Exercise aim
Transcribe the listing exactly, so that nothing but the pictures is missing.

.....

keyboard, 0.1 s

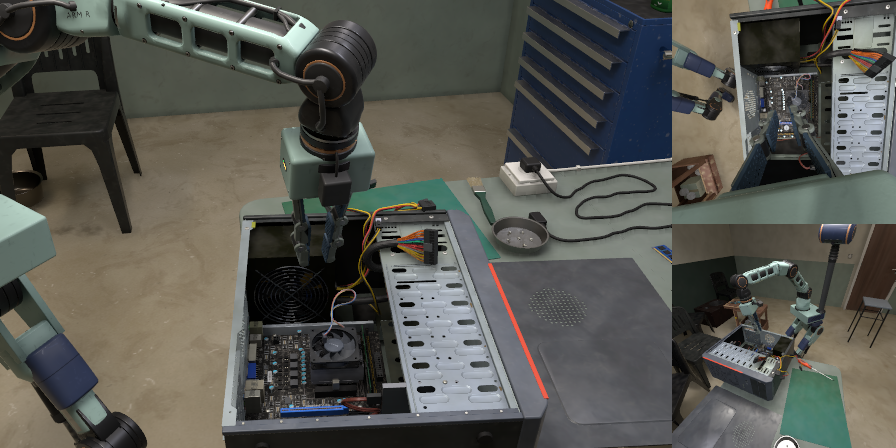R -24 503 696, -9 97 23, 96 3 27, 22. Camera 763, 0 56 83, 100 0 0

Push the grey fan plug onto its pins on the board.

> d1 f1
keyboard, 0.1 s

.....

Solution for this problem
keyboard, 0.1 s

R -24 503 696, -9 97 23, 96 3 27, 22. Camera 763, 0 56 83, 100 0 0

Push the grey fan plug onto its pins on the board.

> d1 f1
keyboard, 0.1 s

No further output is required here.